AlliedBarton to merge with Universal Services
By Canadian Security
The merger of AlliedBarton Security Services and Universal Services of America will create a security company that can provide industry-leading technology solutions and approximately 140,000 highly-trained officers.
By Canadian Security
The combined company, which will operate under the AlliedUniversal brand following the close of the transaction, will offer its clients localized response and national support. It is expected to have total annual revenues of approximately US$4.5 billion. The transaction is expected to close in the third quarter of 2016.
Steve Jones, chief executive officer of Universal Services of America, will serve as the CEO of the combined company.

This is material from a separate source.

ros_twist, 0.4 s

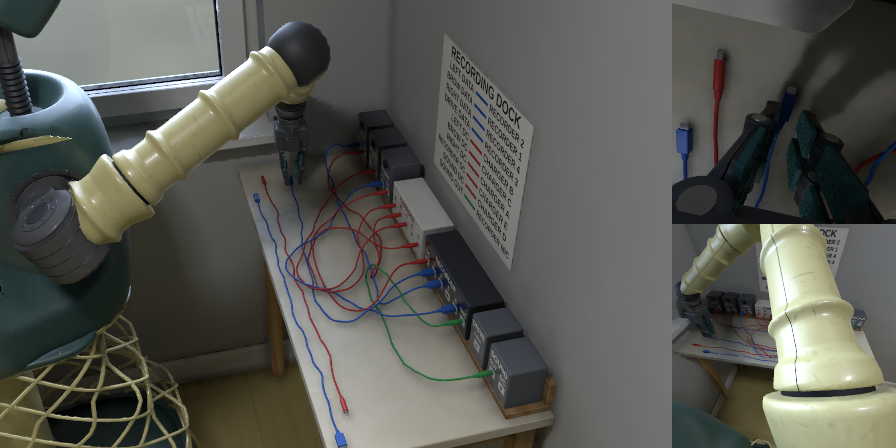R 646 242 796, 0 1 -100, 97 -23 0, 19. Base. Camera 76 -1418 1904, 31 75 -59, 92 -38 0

He comments, “AlliedBarton Security Services and Universal Services of America share a deep focus on the customer experience. Bill Whitmore and the AlliedBarton team have established a sterling reputation in the industry for reliability and support. This combination brings together two excellent teams, and we are very excited to partner in a seamless integration that we expect to complete by the end of the year.”
Whitmore remarks, “Through this combination with Universal Services of America, we expect to deliver tremendous value to our clients through access to Universal’s portfolio of technology-based security solutions.” Whitmore, CEO of AlliedBarton, will serve as chairman of the board of the new company.
AlliedBarton Security Services is a leader in providing responsive and customizable security services to a diversified group of clients from more than 120 regional and district offices located throughout the United States.
Universal Services of America is the largest American-owned security company, providing an innovative mix of traditional manned security solutions and advanced digital security technologies to ensure the safety of clients throughout North America. The company also offers clients janitorial solutions, as well as safety and emergency preparation services.
Warburg Pincus and Wendel will be lead investors in the combined entity with equal voting rights and board representation; Partners Group and members of management will also have ownership interests in the combined company.